Yup, Andrew Theurer from our performance team has been working on this.
Initial results look encouraging.

> However, I'm going away for two weeks starting tomorrow, so even if there
> is some experimental HT/NUMA patch, I don't want it at this point. The
> NUMA scheduler merge is more of a "get the infrastructure in place" thing
> for me right now.

Absolutely. Hopefully by the time you return we'll have a structure for
hyperthreading in place that's reasonably tuned ;-)

There's some more tuning and tweaking we could do to the NUMA machines as
well (I'm looking at how to implement Ingo's feedback), but I'm convinced
the infrastructure is correct.

Thanks,

M.

2003-01-20 19:38:41

by Pavel Machek

[permalink] [raw]
Subject: Re: [PATCH] (0/3) NUMA aware scheduler

Hi!

> One of the reasons we probably have not had much interest in numa patches is
> that numa systems are not that prevailent.
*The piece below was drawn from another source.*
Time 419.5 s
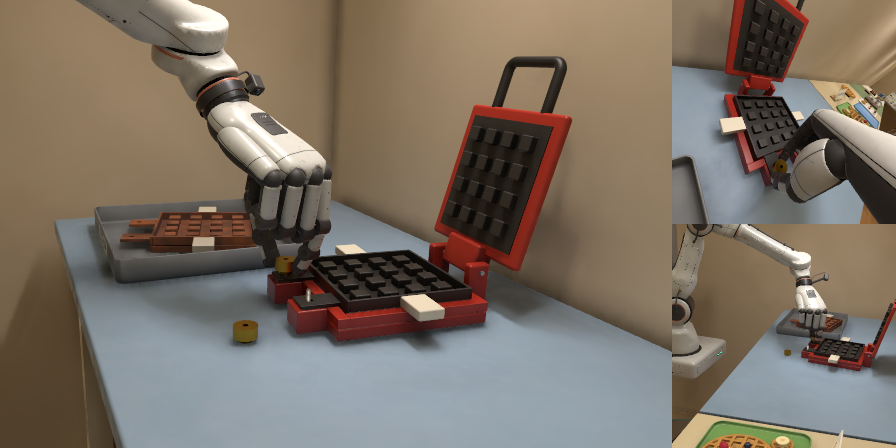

However, numa-like qualites are
> showing up in commonly available systems, and I believe we can take
> advantage of policies that these patches, such as numa scheduler provide.
> Does anyone have any other ideas where numa like qualities lie? x86-64?

Yep, x86-64 SMP systems are in fact NUMA systems that don't penalize
remote memory *that* badly.
Pavel
--
Worst form of spam? Adding advertisment signatures ala sourceforge.net.
What goes next? Inserting advertisment *into* email?